À quatre ans de la Coupe du monde 2030, que le Maroc coorganisera avec l’Espagne et le Portugal, le gouvernement marocain renforce l’organisation de ses infrastructures sportives. Des décrets publiés récemment au Bulletin officiel prévoient la création de cinq sociétés régionales chargées de la gestion et de l’exploitation des grands stades situés à Tanger, Casablanca, Fès, Marrakech et Agadir. L’investissement global consacré à ces structures s’élève à 100 millions de dirhams.
Signés par le Chef du gouvernement, Aziz Akhannouch, ces textes instaurent des « Sociétés des infrastructures sportives » dans chacune des villes concernées. Chaque entité disposera d’un capital de 20 millions de dirhams et reposera sur un partenariat réunissant l’État, les collectivités territoriales et les acteurs du football national.

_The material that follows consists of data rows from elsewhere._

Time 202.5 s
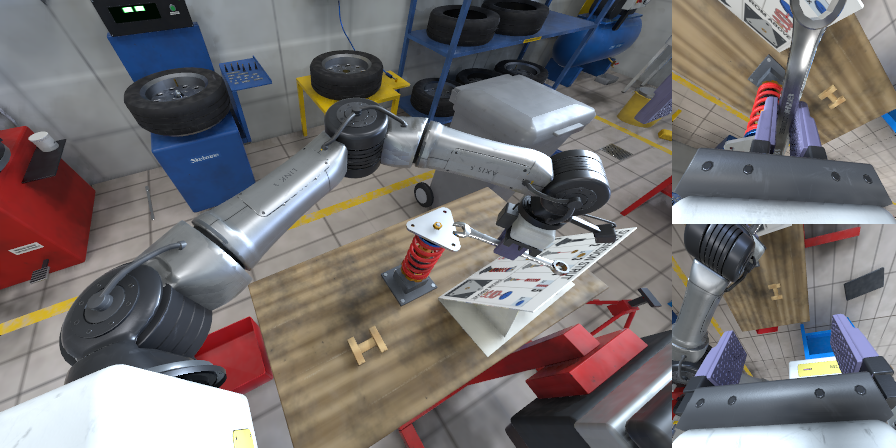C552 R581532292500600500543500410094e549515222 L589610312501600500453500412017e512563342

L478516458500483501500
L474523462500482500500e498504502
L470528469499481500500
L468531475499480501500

Dans ce dispositif, l’État, à travers le ministère de l’Économie et des Finances, apportera la moitié du capital, soit 10 millions de dirhams par société. Les régions contribueront à hauteur de 4,5 millions de dirhams chacune, tandis que la Fédération royale marocaine de football (FRMF) participera avec 3,5 millions de dirhams. Les communes des villes concernées compléteront le financement avec une contribution de 2 millions de dirhams chacune.

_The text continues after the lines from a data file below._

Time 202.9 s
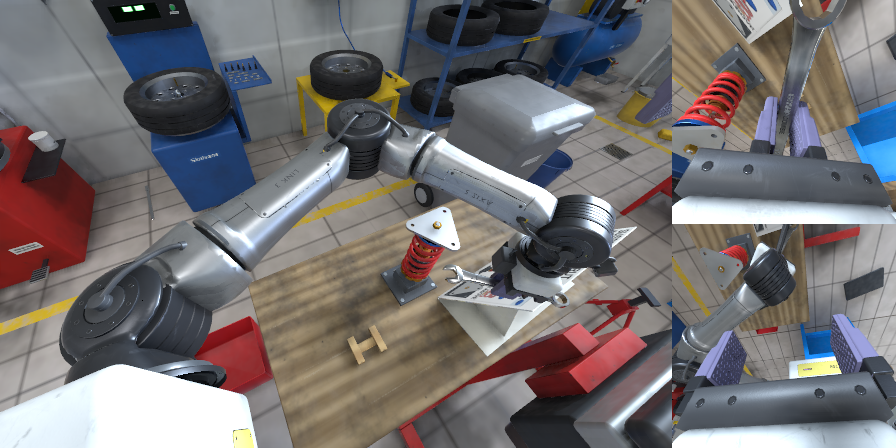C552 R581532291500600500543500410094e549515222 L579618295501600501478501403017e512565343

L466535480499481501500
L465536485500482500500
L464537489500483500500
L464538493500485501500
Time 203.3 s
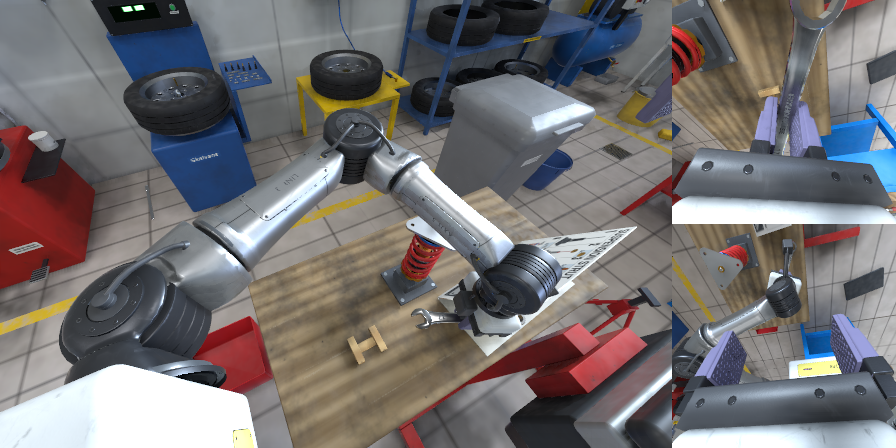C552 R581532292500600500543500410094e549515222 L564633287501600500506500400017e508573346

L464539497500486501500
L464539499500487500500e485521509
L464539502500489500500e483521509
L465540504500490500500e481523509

Ces sociétés anonymes, dotées d’un conseil d’administration et créées conformément à la loi relative aux sociétés anonymes, auront pour mission d’assurer la gestion globale des stades et complexes sportifs liés à l’organisation du Mondial 2030. Leur rôle ne se limitera pas à la maintenance des infrastructures : elles devront également développer un modèle économique durable, basé sur la valorisation des équipements selon les standards internationaux.
La stratégie prévoit notamment la diversification des sources de revenus, à travers la billetterie numérique, la commercialisation d’espaces publicitaires, l’accueil d’événements sportifs et culturels ou encore l’exploitation d’espaces commerciaux et de restauration. L’objectif est de garantir la rentabilité et la pérennité des stades tout en réduisant la dépendance aux financements publics.

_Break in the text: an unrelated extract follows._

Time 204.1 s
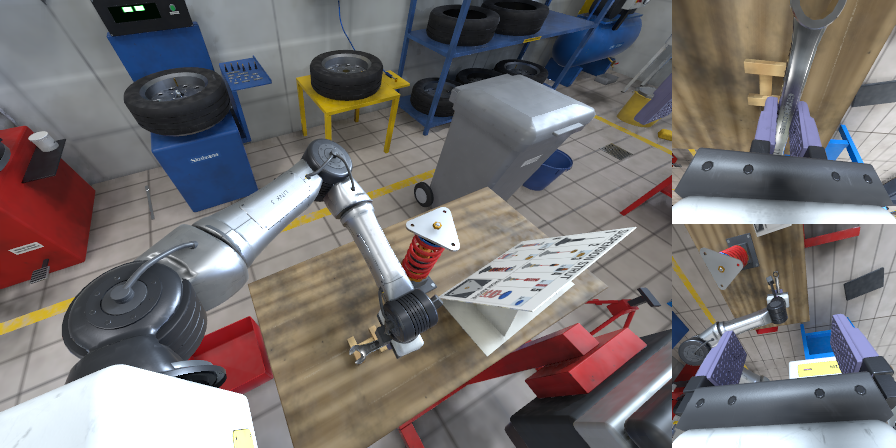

Au-delà de la Coupe du monde, ces infrastructures auront également une vocation territoriale et sociale. Elles devront rester accessibles aux clubs locaux, aux associations et aux jeunes, afin de favoriser la pratique sportive et de contribuer au développement régional.
Cette initiative s’inscrit dans une démarche plus large de modernisation de la gouvernance sportive au Maroc. En structurant la gestion des infrastructures et en professionnalisant leur exploitation, le gouvernement entend préparer au mieux l’organisation du Mondial 2030 tout en laissant un héritage durable pour le sport national.